THE RENAL REABSORPTIVE MECHANISM FOR INORGANIC PHOSPHATE IN NORMAL AND ACIDOTIC DOGS

Abstract
The renal tubular reabsorption of inorganic phosphate has been studied in unanesthetized dogs. Plasma concs. ranging from 1-52 mg. % phosphate phosphorous were attained by continuous intravenous infusion of neutral Na phosphate. The data demonstrate that phosphate is reabsorbed by an active mechanism which exhibits a definite limitation of re-absorptive capacity. In the 4 dogs studied, which weighed from 15-20 kg., this reabsorptive capacity amounted to 3-4.5 mg. of phosphate phosphorous/min. When the tubular load exceeds this capacity, the excess is excreted quantitatively. The maximal rate of reabsorption is attained at somewhat higher loads than are necessary to initiate excretion, and therefore no sharp renal threshold exists. Saturation of the glucose reabsorptive mechanism depresses the maximal capacity for tubular reabsorption of phosphate, demonstrating competition between these 2 systems.

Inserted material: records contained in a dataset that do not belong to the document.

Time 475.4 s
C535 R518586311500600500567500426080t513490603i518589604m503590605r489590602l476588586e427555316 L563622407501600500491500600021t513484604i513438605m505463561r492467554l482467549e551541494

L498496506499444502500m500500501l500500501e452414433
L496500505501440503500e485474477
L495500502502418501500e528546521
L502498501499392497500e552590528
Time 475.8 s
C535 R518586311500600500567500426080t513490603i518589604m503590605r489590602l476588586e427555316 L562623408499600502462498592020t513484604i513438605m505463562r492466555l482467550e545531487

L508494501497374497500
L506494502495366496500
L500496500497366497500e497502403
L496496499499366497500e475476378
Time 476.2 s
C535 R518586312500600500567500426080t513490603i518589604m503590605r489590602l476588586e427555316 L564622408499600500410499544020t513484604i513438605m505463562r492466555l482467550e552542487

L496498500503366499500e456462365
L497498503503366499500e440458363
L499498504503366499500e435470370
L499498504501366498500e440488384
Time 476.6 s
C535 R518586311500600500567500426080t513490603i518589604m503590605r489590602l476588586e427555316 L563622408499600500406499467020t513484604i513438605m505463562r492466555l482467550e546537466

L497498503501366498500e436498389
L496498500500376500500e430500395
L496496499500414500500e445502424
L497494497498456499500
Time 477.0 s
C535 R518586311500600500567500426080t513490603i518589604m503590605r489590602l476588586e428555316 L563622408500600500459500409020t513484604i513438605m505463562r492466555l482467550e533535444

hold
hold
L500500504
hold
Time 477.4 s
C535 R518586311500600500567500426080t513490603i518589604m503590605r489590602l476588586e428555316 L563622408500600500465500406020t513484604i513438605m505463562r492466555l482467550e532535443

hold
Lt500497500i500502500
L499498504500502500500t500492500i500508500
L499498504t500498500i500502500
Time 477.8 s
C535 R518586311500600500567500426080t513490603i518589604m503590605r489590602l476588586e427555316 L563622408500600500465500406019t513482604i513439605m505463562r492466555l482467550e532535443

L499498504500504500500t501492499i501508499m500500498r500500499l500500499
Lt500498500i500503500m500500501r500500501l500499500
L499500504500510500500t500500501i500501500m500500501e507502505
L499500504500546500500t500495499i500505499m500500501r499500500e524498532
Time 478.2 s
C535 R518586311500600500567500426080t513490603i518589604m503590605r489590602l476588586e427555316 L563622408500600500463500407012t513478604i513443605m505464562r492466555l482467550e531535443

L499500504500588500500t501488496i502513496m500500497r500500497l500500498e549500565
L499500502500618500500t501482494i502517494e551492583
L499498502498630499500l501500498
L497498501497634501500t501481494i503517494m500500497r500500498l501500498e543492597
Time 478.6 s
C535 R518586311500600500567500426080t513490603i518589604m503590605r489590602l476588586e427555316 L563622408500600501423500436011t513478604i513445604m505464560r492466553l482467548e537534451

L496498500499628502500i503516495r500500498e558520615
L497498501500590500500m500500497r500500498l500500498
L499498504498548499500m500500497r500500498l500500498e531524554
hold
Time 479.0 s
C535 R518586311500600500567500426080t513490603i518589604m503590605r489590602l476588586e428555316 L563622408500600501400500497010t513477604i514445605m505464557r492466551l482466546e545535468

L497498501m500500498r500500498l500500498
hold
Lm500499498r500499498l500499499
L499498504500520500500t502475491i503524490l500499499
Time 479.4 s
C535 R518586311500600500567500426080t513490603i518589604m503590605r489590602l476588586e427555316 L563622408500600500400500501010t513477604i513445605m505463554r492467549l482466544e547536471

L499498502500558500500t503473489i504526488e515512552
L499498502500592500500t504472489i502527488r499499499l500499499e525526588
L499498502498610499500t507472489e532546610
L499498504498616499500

Yet phlorizin, which blocks the reabsorption of glucose, is without effect or may increase slightly the reabsorption of phosphate. This indicates that the renal mechanisms cannot be identical in their entirety. The reabsorptive capacity for phosphate remains constant in spite of considerable alterations in the plasma electrolyte pattern. Changes in acid base balance represented by CO2 combining powers ranging from 29 to 93 vol. % have no effect on the phosphate reabsorptive mechanism. The importance of phosphate excretion in correcting a state of acidosis is dependent solely on its presence as the chief buffer constituent of the urine; it is not indicative of any specific response of the tubular reabsorptive mechanism.